723 High glucose environment induces macrophage M1 polarization that contributes to impaired wounding via reducing keratinocyte migration

Abstract

Diabetes is an important global health issue due to its increasing prevalence and association with serious co-morbidities including impaired wound healing. A hallmark of impaired diabetic healing is suboptimal re-epithelialization, an event that is regulated by infiltrating macrophages. The present study aimed to explore the effects of high glucose environment on macrophage polarization and explore the resulting effect on keratinocyte function using relevant cell and animal models. Our results showed that high glucose environment polarized cultured human macrophages toward classical M1 phenotype as demonstrated by significant upregulation of CCR7 expression. Additionally, condition media from the M1 macrophages significantly decreased human keratinocyte migration via reducing the metalloproteinase 1 (MMP1) expression in keratinocytes by more than 50%. Highly increased tumor necrosis factor-alpha (TNF-a) secretion from the M1 macrophages was responsible for inhibiting MMP1 expression in keratinocytes.
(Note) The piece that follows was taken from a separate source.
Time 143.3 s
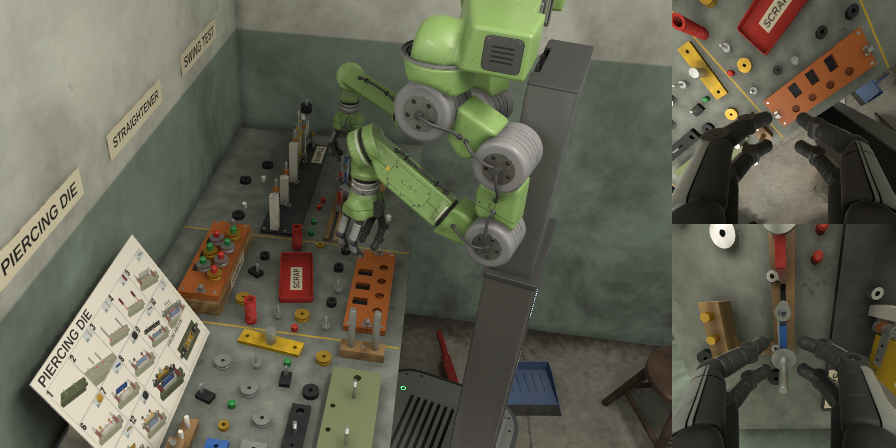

These in vitro results were validated in vivo using a diabetic animal model. More specifically, the wound healing was delayed in diabetic rats with prolonged infiltration of M1 macrophages, elevated TNF-a expression in the wound area, and reduced MMP1 expression in the perilesional skin. In summary, our results demonstrated that high glucose environment induced macrophage M1 polarization, an event that leads to TNF-a mediated MMP1 suppression in keratinocytes and results in impaired keratinocyte migration. Restoring the macrophage phenotype and neutralizing elevated TNF-a in the diabetic wound environment are potential strategies to promote better diabetic wound healing in the near future.